El candidato republicano, Donald Trump, durante su intervención en el segundo debate en Washington University en St. Louis, Missouri. (Rick Wilking/AFP/Getty Images)
El candidato republicano, Donald Trump, durante su intervención en el segundo debate en Washington University en St. Louis, Missouri. (Rick Wilking/AFP/Getty Images)

¿Existe una relación directa entre la candidatura de Trump y la imagen de EE UU?

Acababa de corregir la impresión de una mujer de que los sondeos sobre la elección presidencial de Estados Unidos daban un resultado dividido al 50% (no es verdad; Hillary Clinton ha estado siempre por delante, aunque a veces por escaso margen), cuando ella me replicó con una verdad muy incómoda: el hecho de que Donald Trump sea el candidato republicano dice mucho de los estadounidenses.

La candidatura de Trump me ha proporcionado numerosos momentos de bochorno en fiestas, en mis clases, en todas mis conversaciones con gente en Madrid durante el último año. Respecto a las primarias republicanas, puedo explicar que sólo votó alrededor del 15% del electorado y que la mayor parte del tiempo los votos se repartieron entre varios candidatos, así que, en realidad, fue un grupo muy reducido el que permitió su nominación.

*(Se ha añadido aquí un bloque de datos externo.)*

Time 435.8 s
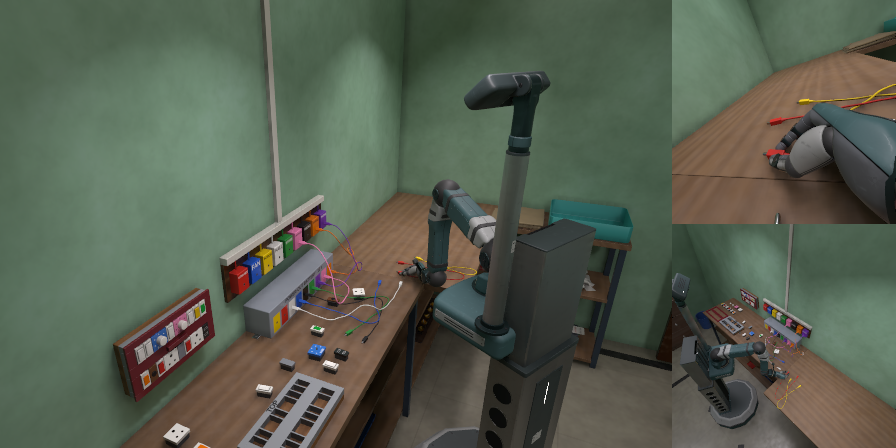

Pero ahora que estamos en plena campaña para las elecciones generales, y ya hemos visto dos debates, resulta mucho más difícil explicar el respaldo que obtiene, que en el momento de escribir estas líneas está en el 43,5%, según la encuesta nacional agregada de FiveThirtyEight.com, frente al 48,3% de Clinton. Y esto ahora que Clinton está subiendo después del primer debate, en el que supo provocar a Trump hasta estallar en un ataque de furia que fue agravándose en mítines y en Twitter a medida que pasaban los días.

Cada vez es peor y esta último fin de semana ha sido abrumadoramente escandaloso: entre el vídeo de Trump de 2005 con sus declaraciones indignantes, su disculpa que no fue disculpa sino una amenaza a traer las indiscreciones ...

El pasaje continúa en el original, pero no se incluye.